Generally, interactive display assembly 200 may be any suitable type of mechanism for visually presenting a digital (e.g., interactive) image. For example, interactive display assembly 200 may be an image monitor such as a liquid crystal display (LCD), a plasma display panel (PDP), etc. Thus, interactive display assembly 200 includes an imaging surface 202 (e.g., screen or display panel) at which the digital image is presented or displayed as an optically-viewable picture (e.g., static image or dynamic video) to a user. As illustrated, the imaging surface 202 generally faces, or is directed toward the area forward from the appliance 102 (e.g., when door assembly 170 is in the closed position). During use, a user standing in front of microwave appliance 102 may thus see the optically-viewable picture (e.g., timer, recipe, dynamic video stream, graphical user interface, etc.) displayed at the imaging surface 202.
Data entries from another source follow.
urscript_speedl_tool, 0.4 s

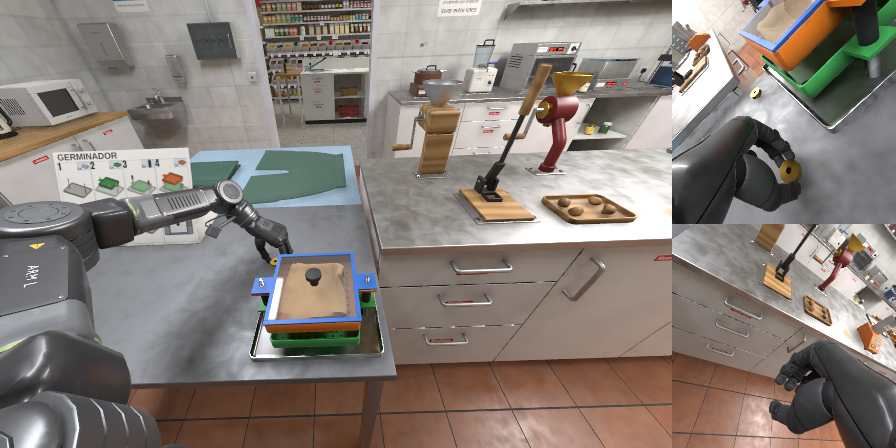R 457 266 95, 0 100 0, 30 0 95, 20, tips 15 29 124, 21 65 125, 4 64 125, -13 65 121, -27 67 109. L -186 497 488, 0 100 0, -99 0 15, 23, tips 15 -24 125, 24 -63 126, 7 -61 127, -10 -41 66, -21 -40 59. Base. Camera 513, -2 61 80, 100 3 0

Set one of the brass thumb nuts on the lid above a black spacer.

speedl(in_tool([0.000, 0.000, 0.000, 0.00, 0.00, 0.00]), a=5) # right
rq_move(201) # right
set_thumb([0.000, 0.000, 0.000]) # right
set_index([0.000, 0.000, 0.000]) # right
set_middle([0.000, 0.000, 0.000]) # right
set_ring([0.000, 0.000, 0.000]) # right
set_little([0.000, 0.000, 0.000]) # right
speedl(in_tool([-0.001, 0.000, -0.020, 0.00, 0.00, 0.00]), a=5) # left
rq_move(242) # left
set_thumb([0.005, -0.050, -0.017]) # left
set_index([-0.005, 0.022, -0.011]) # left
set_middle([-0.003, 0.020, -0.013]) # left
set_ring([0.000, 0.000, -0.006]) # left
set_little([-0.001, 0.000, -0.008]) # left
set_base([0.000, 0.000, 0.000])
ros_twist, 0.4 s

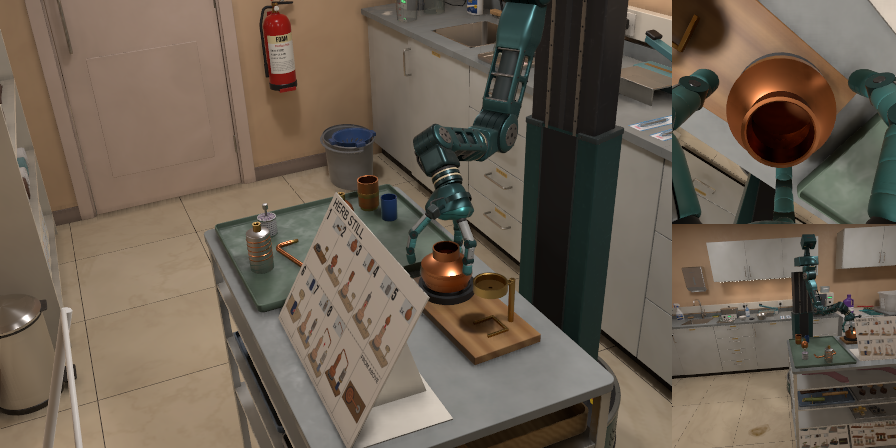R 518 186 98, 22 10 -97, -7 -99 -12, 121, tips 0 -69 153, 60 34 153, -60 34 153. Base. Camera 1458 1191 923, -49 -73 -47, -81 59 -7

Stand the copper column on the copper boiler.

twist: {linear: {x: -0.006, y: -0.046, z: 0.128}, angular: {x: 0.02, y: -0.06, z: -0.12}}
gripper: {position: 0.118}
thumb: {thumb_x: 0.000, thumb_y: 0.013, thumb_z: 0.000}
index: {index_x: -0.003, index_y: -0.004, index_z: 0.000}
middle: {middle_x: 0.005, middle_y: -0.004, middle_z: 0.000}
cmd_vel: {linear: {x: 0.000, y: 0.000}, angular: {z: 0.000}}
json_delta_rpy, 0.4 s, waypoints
The optically-viewable picture at the imaging surface 202 may correspond to any suitable signal or data received or stored by microwave appliance 102 (e.g., at controller 134). As an example, image monitor 230 may present recipe information in the form of viewable text or images. As another example, interactive display assembly 200 may present a captured image, such as a live (e.g., real-time) dynamic video stream received from camera 194 or a separate user or device. Thus, e.g., interactive display assembly 200 may present a heat map of cooking chamber 166 and/or an article within cooking chamber 166 from camera 194. As yet another example, interactive display assembly 200 may present a graphical user interface (GUI) 204 (e.g., as part of user interface) that allows a user to select or manipulate various operational features of microwave appliance 102 or cooktop appliance 104. During use of such GUI embodiments, a user may engage, select, or adjust the image presented at interactive display assembly 200 through any suitable input, such as gesture controls detected through camera 194 for, voice controls detected through one or more microphones, associated touch panels (e.g., capacitance or resistance touch panels) or sensors overlaid across imaging surface 202, etc. According to the illustrated embodiment, interactive display assembly 200 is a tablet or touch screen display that extends an entire width and height of door assembly 170 and provides for an interactive experience to the user of microwave appliance 102.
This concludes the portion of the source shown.